The Student Room Group

Boyfriend and other girl.

My boyfriend went to a party a couple of months ago where his band were playing. He didn't really know many people there, it was mainly friends of other people in the band. He'd met quite a few of them before though at gigs and other parties and things but at this party he really got talking to a few of them.

One of them was this girl whose number he got at the end of the night.

Ever since then they seem to be in almost constant contact. He has loads of texts from her and they're always chatting on MSN. I was looking at some MSN logs/texts the other day and they keep planning to meet up soon. She's having a party that he's going to but hasn't told me about and he never mentions me to her when they're talking about plans for the week or anything.

I don't know what to think. Am I just completely over-reacting or do you think he might like her a bit?
Reply 1
ask him about her cause it sounds like he might be hiding something from you but i might be wrong. but txting and chatting a lot he should be doing that with you
Reply 2
It may just be friendship, but keep an eye on it. Why don't you ask to go with him to the party?
ask him about this girl. just say that u know tht he talks 2 her but DONT say uve read msn convos etc cos thts a breach of privacy and might make him mad.

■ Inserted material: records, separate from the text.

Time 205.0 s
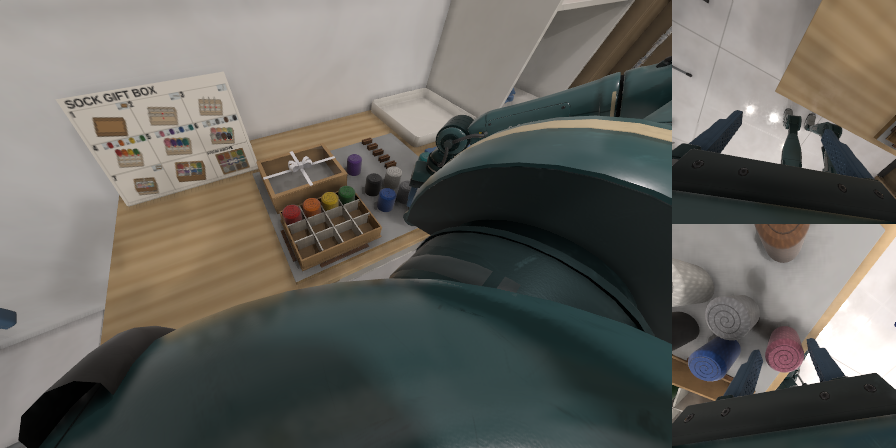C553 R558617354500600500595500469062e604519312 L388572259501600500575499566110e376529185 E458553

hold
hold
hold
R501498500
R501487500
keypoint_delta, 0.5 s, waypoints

maybe its just a friendship, maybe he likes her a bit. he might keep stalling their meeting, cos he might not wana meet her so he keeps saying "ill meet u soon."

dnt be scared to ask him. otherwise this is reli gona start eating away at you
Reply 4
it sounds pretty suspect. it's not like she's an existing friend who he's meeting up with, it's some girl who he didn't even know so the fact that he got her number obvious shows there was instant chemistry and attraction with them.

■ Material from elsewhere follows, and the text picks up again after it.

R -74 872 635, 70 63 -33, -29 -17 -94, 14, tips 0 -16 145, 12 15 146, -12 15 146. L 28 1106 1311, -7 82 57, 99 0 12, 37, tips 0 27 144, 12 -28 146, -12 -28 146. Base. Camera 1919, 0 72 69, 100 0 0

i wouldn't stand for it, personally. but i'm controlling like that :biggrin:
I would say it was rather suspicious that he hasn't told you about her, and them both meeting up but they could just be really good friends, who knows. I'd suggest you confront him about it, tell him you're worried he seems to be talking to you less than her. Other than that you really can't find anything out unless you check his messages constantly bt tbh it would be best to just talk to him.
the gut feeling is that you shouldnt read his conversation logs and it's a sign of insercurity. The decision is entirely up to you but maybe I am a bit too trusting. I think you should talk to him but the word "confront" seems a bit too strongly used here
sometimes relationship is like gripping a handful of sand, the harder you grip...
lordcrusade9 made a good point, confronting is a bit harsh(my mistake). I just meant you should bring it up in conversation and talk about it. :smile:
Reply 9
OP, it sounds a little suspicious to me. As others have said, ask him about her but don't mention that you've read their msn converstaions, cause it is invading his privacy. Good Luck
Reply 10
Talk to him, don't assume it's more than what it is because it may just be completely innocent.
keep us updated lol
maybe he finds out what an underhanded sneaky jealous person you are and it goes from there............

You went through his personal convos, thats a terrible invasion of privacy and all because he met someone.

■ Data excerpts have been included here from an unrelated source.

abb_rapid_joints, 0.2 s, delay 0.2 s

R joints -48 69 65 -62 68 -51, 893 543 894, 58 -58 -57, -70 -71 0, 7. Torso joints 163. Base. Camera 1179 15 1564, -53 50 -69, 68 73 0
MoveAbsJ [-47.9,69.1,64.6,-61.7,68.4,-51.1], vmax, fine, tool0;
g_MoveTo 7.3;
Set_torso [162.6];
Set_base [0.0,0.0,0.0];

People can just be friends you know. So far he has done nothing to be suspicious, he might just not have got round to mentioning the party, he may be planning to invite you all along.
Well if he has nothing to hide he will tell you about his friend, but don't interagate him.
Talk to him about it but just try and slip it into conversation and don't make is sound like you're accusing him of anything, but that you're just interested about it. If he tells you she is just a friend, then take it as just that, because you don't want to be constantly worrying or paranoid about her. If you trust your boyfriend then you'll be ok.
If he does mention the party (even if you like squish it out of him) then be like jokey-ih and say omething like "Oh yeah, don't you want me there :P"

And it's a joke from you so he cant really fly off the handle, and if he say no, then you have a reaon to be suspicious. And if you get invited then you can see how they act together and go from there.
Hmmm. A bit dodge. Personally, if I liked somebody and fancied a bit of a flirt, I wouldn't mention my partner. If they're in constant contact and he still hasn't mentioned you, I'd be worried.
He should have invited you to the party too.
Dodgy with a Y.
Reply 18
I must agree with some of the above when I say that it sounds rathy sketchy if you ask me. Its one thing to text someone providing your gf knows but another thing to do it without telling your gf. If it was me I would do a little bit of subtle snooping i.e. msn chat checking and I think you can pretty much deduce from that whether these conversations are innocent or full of flirtation. Ask him out for the night of the party and see what his answer is. If he mentions the party why not ask if you can tag along and meet this new girl. If he lies about the party then confront him immediately, try not to reveal that you have been snooping though it doesnt bode weel for trust. Can I ask what your relationship is like at the mo? Are you getting on well? The lust still there? How long have you mean together?